Vaccinations resume as 2-day snowstorm fades
BOSTON — Coronavirus vaccination sites across the Northeast ramped back up Tuesday after a two-day snowstorm that also shut down public transport, closed schools and stranded travelers with canceled flights.
Some officials said that since vaccine supplies were thin to begin with, they didn’t anticipate having big problems getting caught up on distribution after a day or two of canceled appointments.
In New Jersey, travelers at Newark Liberty International Airport on Tuesday described being forced to endure widespread disruptions. Keno WalterWhite said he got stranded at the airport after his flight was canceled and bus and tram services were suspended.
“I’ve been in the airport for three days, snowed in,” said WalterWhite, of Las Vegas. “No kind of accommodations.”
Bands of snow continued through parts of the region Tuesday afternoon, but the worst was over, with more than 30 inches in parts of New Jersey and just a few inches in Boston.

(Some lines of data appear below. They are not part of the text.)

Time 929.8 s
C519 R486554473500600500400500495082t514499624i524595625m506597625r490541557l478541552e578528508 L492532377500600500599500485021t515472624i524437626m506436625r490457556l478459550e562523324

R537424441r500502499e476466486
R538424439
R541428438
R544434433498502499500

Lara Pagano, a meteorologist with the National Weather Service office in College Park, Maryland, noted that while several areas in the mid-Atlantic saw measurable snowfall for a few consecutive days, that hasn’t shattered such records.
“While this storm has been a prolonged event, it’s not a record-setter in that sense, but it does rank up there pretty high of course,” she said.
The sprawling, lumbering storm had already walloped the eastern United States by Monday. More than 17 inches of snow dropped on Manhattan’s Central Park, and as much as 30 inches was reported in northern New Jersey.
While New York City school kids had another day of all-remote learning because of the snow, above-ground subway and train service returned early Tuesday, and a ban on large trucks on state highways was lifted. Some vaccination sites in the city remained closed, but others, including those run by the public hospital system, were open Tuesday.